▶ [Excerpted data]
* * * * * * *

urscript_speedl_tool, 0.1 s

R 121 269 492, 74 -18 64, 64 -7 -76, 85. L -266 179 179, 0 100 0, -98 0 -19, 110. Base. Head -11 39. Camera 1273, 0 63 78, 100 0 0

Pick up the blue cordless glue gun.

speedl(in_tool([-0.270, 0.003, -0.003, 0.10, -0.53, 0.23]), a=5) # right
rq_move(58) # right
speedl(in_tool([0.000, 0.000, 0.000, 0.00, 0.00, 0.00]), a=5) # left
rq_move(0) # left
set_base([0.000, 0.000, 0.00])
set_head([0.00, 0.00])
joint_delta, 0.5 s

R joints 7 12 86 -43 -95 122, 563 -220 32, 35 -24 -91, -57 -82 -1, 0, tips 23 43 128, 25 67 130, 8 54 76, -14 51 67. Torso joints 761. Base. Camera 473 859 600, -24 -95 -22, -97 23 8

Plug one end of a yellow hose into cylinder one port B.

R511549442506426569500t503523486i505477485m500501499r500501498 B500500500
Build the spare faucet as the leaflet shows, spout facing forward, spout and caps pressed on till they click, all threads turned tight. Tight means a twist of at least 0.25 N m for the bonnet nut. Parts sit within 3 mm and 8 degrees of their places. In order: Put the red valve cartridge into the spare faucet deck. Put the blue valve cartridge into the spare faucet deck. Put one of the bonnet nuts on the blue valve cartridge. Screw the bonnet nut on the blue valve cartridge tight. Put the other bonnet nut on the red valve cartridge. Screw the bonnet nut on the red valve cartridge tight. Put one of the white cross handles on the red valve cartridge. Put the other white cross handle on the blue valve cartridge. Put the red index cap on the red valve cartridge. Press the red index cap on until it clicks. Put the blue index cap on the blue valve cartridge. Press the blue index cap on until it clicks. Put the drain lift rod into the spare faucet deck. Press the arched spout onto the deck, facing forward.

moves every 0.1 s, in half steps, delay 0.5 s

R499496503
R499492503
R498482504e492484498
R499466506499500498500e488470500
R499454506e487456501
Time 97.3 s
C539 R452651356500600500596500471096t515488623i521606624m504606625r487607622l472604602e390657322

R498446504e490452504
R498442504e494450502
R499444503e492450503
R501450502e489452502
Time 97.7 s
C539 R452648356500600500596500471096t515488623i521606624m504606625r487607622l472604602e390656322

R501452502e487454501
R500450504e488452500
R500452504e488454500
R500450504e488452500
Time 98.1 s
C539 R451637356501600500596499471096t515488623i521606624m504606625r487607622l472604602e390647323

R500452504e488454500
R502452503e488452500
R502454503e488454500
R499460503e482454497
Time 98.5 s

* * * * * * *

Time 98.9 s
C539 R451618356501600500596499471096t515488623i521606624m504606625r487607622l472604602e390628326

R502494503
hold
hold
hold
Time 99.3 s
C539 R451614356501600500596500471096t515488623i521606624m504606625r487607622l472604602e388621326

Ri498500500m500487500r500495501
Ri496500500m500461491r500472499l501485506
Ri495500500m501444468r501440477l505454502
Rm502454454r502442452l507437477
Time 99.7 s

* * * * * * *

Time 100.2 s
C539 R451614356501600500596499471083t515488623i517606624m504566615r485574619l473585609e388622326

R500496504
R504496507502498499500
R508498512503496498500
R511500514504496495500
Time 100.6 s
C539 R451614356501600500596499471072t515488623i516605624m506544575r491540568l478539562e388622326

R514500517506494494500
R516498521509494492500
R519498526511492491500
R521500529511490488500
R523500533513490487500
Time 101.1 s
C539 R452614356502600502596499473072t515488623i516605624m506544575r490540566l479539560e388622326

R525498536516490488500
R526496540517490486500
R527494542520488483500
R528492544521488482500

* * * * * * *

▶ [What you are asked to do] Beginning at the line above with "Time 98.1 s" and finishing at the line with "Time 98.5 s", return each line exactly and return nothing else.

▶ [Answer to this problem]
Time 98.1 s
C539 R451637356501600500596499471096t515488623i521606624m504606625r487607622l472604602e390647323

R500452504e488454500
R502452503e488452500
R502454503e488454500
R499460503e482454497
Time 98.5 s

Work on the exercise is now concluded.